Could it happen here? Oh, yeah
Three years ago, when Iowa was being swamped with water, I wondered just how bad it could get in Lincoln if Mother Nature converged on it like it is other cities up and down the Missouri River today.
So I asked city officials. Their words then are worth revisiting today — when cities like Minot, N.D., and Bismarck, N.D., are seeing rivers overwhelm levees and inundate areas they never thought possible. I learned that in Lincoln, 19 square miles of low-lying areas could be under water if the city were hit with a 100-year storm. (That’s about 5.5 inches of rain dumped within 24 hours, spread across about 100 square miles — Lincoln’s about 80.)
Portions of University Place, East Campus, the Russian Bottoms, Malone and Clinton neighborhoods would be under water. Other vulnerable areas: the area around Beal Slough — from 14th Street to 56th Street along Nebraska 2 — and the area north of the stream called Dead Man’s Run from North 33rd to 48th streets.

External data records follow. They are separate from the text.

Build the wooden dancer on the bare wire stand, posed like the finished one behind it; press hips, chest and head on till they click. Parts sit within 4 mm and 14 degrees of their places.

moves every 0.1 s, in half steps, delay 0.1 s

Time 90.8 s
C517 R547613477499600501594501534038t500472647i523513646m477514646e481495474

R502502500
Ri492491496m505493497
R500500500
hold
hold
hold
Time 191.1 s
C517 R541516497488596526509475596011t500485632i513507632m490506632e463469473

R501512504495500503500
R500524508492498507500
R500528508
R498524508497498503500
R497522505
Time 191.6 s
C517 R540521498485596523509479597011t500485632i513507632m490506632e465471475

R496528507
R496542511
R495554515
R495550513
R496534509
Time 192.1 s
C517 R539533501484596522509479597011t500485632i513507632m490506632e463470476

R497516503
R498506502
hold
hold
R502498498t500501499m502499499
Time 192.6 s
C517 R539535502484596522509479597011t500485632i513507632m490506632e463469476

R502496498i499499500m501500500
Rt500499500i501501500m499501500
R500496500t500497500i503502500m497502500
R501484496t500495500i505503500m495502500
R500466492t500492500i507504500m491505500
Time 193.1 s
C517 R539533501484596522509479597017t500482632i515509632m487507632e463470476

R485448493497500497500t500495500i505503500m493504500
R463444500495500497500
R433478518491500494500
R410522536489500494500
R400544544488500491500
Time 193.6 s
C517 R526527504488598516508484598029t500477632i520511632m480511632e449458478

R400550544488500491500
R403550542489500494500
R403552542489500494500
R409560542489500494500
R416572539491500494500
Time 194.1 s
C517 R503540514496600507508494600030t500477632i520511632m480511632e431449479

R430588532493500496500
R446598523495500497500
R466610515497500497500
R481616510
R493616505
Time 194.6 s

We don’t have a Missouri River or a Platte River running through town, but 11 creeks converge with Salt Creek in Lincoln, draining more than 1,000 square miles — all pointed like a gun at the heart of Lincoln. It’s easy to forget the city has battled more than 100 floods since 1900 — 17 of them major, two of them catastrophic.
That’s why 10 dams and levees were built in the Salt Creek watershed in the 1960s, but even now, Lincoln’s earthen berms can only handle up to a 50-year storm. That is a pretty low threshold.
Lincoln is protected by a 7-mile-long levee along Salt Creek that was designed to withstand 100-year storms, but detailed floodplain mapping in the late 1970s led the feds to conclude it wouldn’t stand up to a 100-year storm if all those streams peaked at the same time. The levee was built with dispersive clay, which is high in calcium and erodes and dissolves when it comes into contact with water. Which is why holes started showing up in the levee in the 1970s. Not exactly what you’re looking for in a levee.
The levee was decertified as a 100-year-flood protector due to the clay material and fact that it isn’t high enough.
And remember, scientists say climate change will produce more extreme weather — as we’re seeing now — and more precipitation in our area.
The great 1908 flood in Lincoln — which killed nine and left 1,000 homeless — is believed to have been a 100-year storm.
When it’s the middle of August and dry as a bone, it can be hard for city officials to get excited about updating flood plain maps, preserving flood storage and mitigating flood risks. City Council members sometimes act as if city officials are just trying to make work or put an onus on businesses. But you never know when Mother Nature is going to defy all expectations and swamp your city — and by then, it’s too late.